From: Sebastian Luque
Subject: Re: time-stamp problem
Date: Sat, 04 Dec 2004 00:41:00 GMT
User-agent: KNode/0.8.1

Hi,

This turned out to be a lot more complex and confusing than I thought. I seem
to have magically solved the problem by setting time-stamp-time-zone to nil
(yes, that's right!) but leaving time-stamp-format set to:

%3a, %02d %3b %:y, at %02H:%02M:%02S %Z

The last %Z stands for the timezone. With this, time-stamp is stamping files
with the correct time AND my correct timezone string! I don't have the TZ
variable set in my environment, so I have no idea where in the world
time-stamp is getting its timezone string from. So the problem is solved, but
I don't what is going on.

nick wrote:

> It is probably the case that setting these to "CST" does not work
> because there is no "CST" timezone defined on your system, so it punts
> and uses UTC for the time. E.g. on my system, the timezone info directory
> (/usr/share/zoneinfo - yours might be in a different place) does not
> contain a CST file; on the other hand, it does have a CST6CDT file and
> things seem to work if I set TZ to "CST6CDT".
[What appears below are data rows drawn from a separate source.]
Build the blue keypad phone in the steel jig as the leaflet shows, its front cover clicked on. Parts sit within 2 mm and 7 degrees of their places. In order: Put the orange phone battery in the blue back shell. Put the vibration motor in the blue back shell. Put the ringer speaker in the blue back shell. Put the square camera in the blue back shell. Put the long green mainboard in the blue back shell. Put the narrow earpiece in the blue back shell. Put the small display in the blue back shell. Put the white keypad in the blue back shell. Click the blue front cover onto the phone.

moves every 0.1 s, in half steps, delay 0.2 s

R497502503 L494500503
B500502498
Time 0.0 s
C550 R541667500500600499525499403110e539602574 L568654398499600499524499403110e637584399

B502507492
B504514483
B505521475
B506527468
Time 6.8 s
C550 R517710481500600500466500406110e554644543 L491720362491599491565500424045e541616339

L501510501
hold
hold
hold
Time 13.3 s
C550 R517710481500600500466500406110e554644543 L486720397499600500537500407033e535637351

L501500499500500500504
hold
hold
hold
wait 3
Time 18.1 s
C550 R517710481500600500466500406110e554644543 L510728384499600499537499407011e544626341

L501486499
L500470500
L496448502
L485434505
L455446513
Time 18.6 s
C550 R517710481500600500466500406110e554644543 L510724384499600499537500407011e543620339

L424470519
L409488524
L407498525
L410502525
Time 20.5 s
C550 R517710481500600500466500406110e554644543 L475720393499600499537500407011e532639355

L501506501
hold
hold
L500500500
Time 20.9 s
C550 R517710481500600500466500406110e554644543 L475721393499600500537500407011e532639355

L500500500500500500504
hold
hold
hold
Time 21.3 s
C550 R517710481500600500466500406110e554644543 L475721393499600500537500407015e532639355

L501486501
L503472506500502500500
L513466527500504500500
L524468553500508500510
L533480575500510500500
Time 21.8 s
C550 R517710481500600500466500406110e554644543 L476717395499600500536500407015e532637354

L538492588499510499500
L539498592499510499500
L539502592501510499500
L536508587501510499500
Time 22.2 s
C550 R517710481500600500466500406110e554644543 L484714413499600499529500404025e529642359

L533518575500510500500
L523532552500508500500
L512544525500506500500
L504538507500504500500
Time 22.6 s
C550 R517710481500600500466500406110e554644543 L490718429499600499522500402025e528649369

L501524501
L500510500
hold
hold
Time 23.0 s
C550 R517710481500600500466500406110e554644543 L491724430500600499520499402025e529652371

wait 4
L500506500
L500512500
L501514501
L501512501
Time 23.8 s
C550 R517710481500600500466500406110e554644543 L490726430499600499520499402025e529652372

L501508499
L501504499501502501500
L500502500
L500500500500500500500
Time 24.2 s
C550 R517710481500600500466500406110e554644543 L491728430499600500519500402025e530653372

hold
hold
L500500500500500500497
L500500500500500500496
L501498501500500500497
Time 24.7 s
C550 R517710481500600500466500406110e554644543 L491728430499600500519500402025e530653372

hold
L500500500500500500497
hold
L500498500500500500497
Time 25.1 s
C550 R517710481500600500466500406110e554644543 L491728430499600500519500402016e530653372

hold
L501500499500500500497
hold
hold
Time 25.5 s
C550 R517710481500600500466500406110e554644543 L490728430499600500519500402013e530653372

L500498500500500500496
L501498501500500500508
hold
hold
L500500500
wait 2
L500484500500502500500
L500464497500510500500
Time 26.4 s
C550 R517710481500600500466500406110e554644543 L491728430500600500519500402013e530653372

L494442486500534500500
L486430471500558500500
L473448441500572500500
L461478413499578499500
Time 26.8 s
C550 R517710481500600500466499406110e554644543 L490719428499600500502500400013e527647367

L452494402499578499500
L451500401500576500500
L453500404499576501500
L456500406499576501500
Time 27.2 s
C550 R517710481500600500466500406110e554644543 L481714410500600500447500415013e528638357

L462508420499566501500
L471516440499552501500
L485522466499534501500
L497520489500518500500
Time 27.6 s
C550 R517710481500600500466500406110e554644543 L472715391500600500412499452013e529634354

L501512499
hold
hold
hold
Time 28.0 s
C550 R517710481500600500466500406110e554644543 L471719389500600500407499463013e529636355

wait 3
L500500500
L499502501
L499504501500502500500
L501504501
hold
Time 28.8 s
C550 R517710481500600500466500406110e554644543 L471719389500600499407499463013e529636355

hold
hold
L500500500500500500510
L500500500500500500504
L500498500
I can see that file, but also a /usr/share/zoneinfo/Canada/Central which is
what I need.

> But I find it much more 
> convenient to forego explicit settings of environment variables: I
> just make a symlink /etc/localtime to point to the correct timezone
> file:
> 
> $ ls -l /etc/localtime
> lrwxrwxrwx ... /etc/localtime -> /usr/share/zoneinfo/US/Eastern
> 
> and everything just works (as long as /usr is mounted).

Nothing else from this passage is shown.